Separately, the Levitin team found that children with autism essentially rated each nocturne rendition equally emotional, finding the original no more emotionally expressive than the mechanical version. But in other research, the team found that children with autism could label music as happy, sad or scary, suggesting, Levitin said, that “their recognition of musical emotions may be intact without necessarily having those emotions evoked, and without them necessarily experiencing those emotions themselves.”

A MATTER OF TIME

The ability to keep time to music appears to be almost unique to humans — not counting Snowball the cockatoo, which dances in time to “Everybody,” by the Backstreet Boys, and became a YouTube sensation. Both the Levitin and the Large studies found that the timing of notes was more important than loudness or softness in people’s perceptions of emotion in music.

This may be a product of evolutionary adaptation, said Kraus, since “a nervous system that is sensitive and well tuned to timing differences would be a nervous system that, from an evolutionary standpoint, would be more likely to escape potential enemies, survive and make babies.”

Changes in the expected timing of a note might generate the emotional equivalent of “depth perception, where slightly different images going to your two eyes allows you to see depth,” said Joseph E. LeDoux, a neuroscientist at New York University.

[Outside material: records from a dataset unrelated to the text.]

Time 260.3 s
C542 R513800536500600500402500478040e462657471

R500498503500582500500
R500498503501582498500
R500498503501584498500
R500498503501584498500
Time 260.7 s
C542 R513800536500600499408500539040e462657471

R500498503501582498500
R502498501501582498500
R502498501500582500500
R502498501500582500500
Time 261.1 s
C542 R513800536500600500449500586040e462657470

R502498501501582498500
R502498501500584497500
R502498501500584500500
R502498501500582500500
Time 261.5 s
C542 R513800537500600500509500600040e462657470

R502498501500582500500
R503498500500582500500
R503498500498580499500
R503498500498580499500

And musical timing might relate to the importance of timing in speech. “The difference between a B and a P, for example, is a difference in the timing involved in producing the sound,” said Aniruddh D. Patel, a music scientist at the Neurosciences Institute in San Diego. “We don’t signal the difference between P and B by how loud it is.”

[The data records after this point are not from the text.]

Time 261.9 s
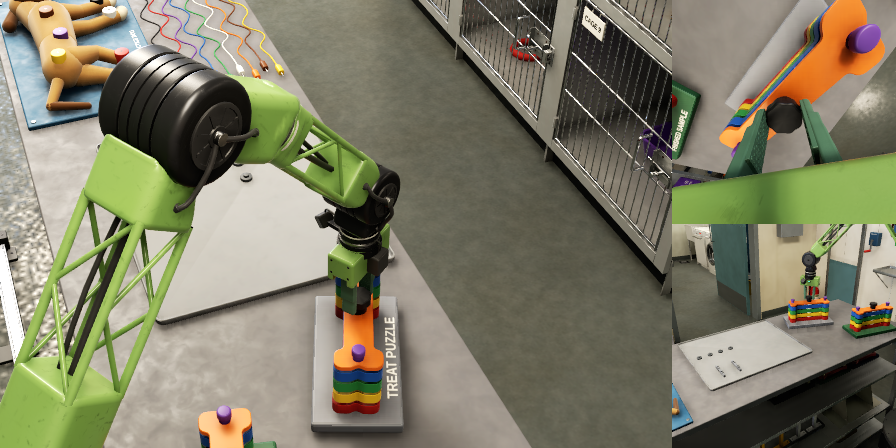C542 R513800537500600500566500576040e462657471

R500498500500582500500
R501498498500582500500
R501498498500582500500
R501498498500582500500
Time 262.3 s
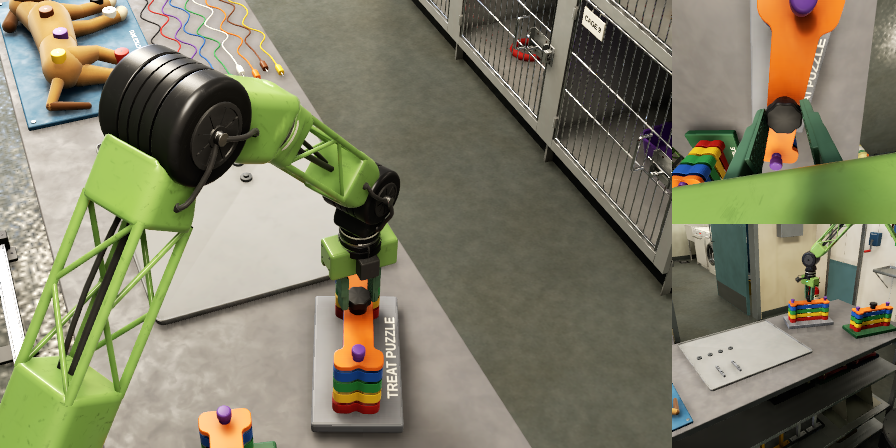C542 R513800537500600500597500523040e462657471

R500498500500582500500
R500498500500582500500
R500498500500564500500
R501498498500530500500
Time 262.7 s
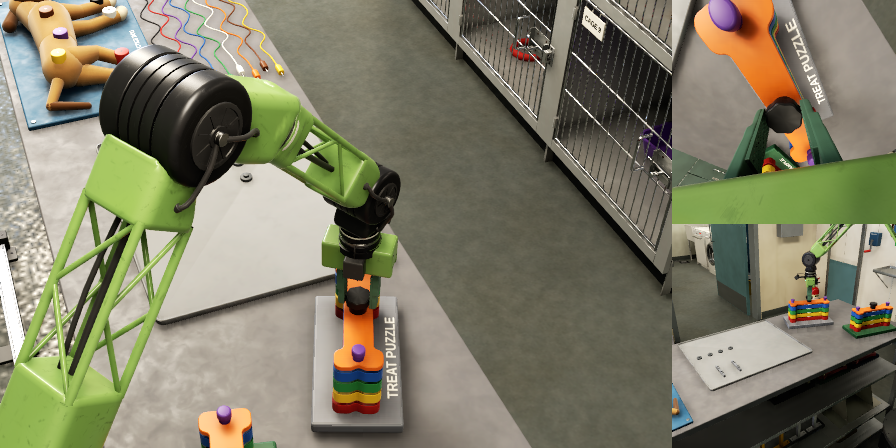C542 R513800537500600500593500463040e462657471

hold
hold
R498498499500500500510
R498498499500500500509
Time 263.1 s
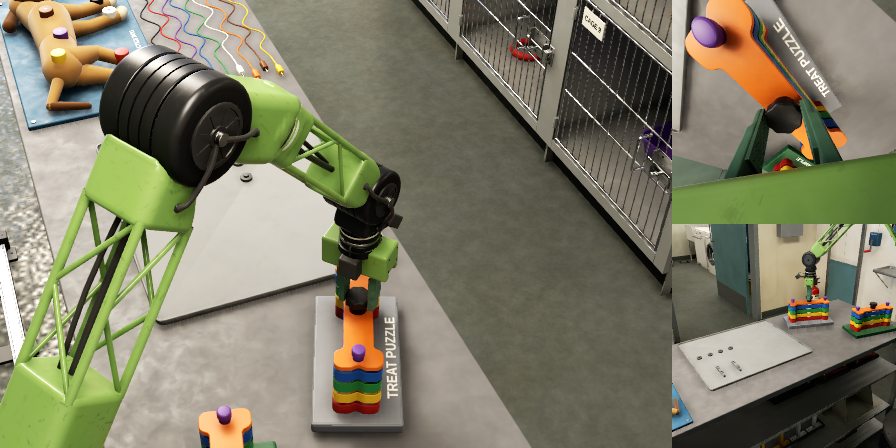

Michael Leonhart, who played trumpet and produced for Steely Dan, said he thought “the ears of most people have started to become less sensitive to dynamics” as music recordings crank up the volume and “the world has become a louder place.”

Subtle timing differences, on the other hand, are critical, Leonhart said, citing a triplet figure in the beginning of Steely Dan’s song “Josie.”

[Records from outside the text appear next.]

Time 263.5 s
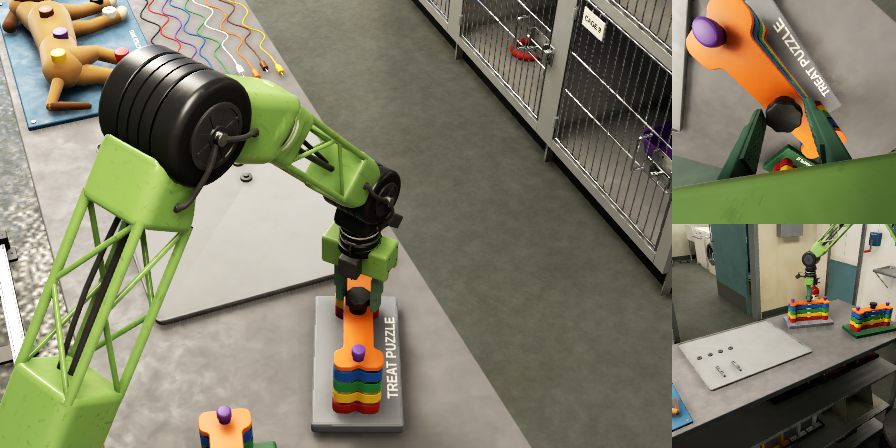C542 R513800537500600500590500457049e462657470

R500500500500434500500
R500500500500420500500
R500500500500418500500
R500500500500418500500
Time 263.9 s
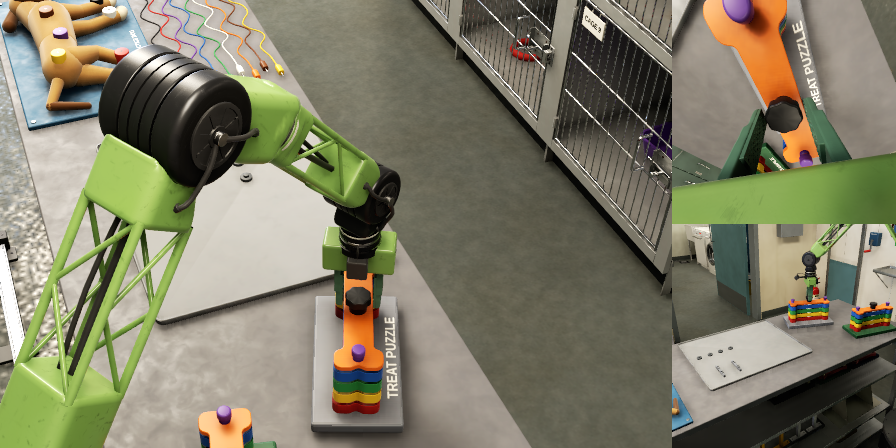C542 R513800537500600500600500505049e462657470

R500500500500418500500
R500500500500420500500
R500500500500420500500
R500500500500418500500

“The tendency is to start rushing it, to get excited,” Leonhart said. But the key is “to lay it back, don’t rush, make sure it’s not ahead of the snare drum. It changes the slingshot effect of where things snap and pop.”

Simon plays with timing constantly, surfing bar lines. He squeezes lyrics like “cinematographer” — six short notes — into the space of a two-syllable word, and will “land on a long word with a consonant at the end, so that you really hear the word,” he said. “My brain is working that way — it’s dividing up everything. I really have a certain sense of where the pocket of the groove is, and I know when you have to reinforce it and I know when you want to leave it.”

Musicians like Simon consider slight timing variations so crucial that they eschew the drum machines commonly used in recordings. Levitin says Stevie Wonder uses a drum machine because it has so many percussion voices, but inserts human-inflected alterations, essentially mistakes, so beats do not always line up perfectly.

And Geoff Emerick, a recording engineer for the Beatles, said: “Often when we were recording some of those Beatles rhythm tracks, there might be an error incorporated, and you would say, ‘That error sounds rather good,’ and we would actually elaborate on that.

“When everything is perfectly in time, the ear or mind tends to ignore it, much like a clock ticking in your bedroom — after a while you don’t hear it.”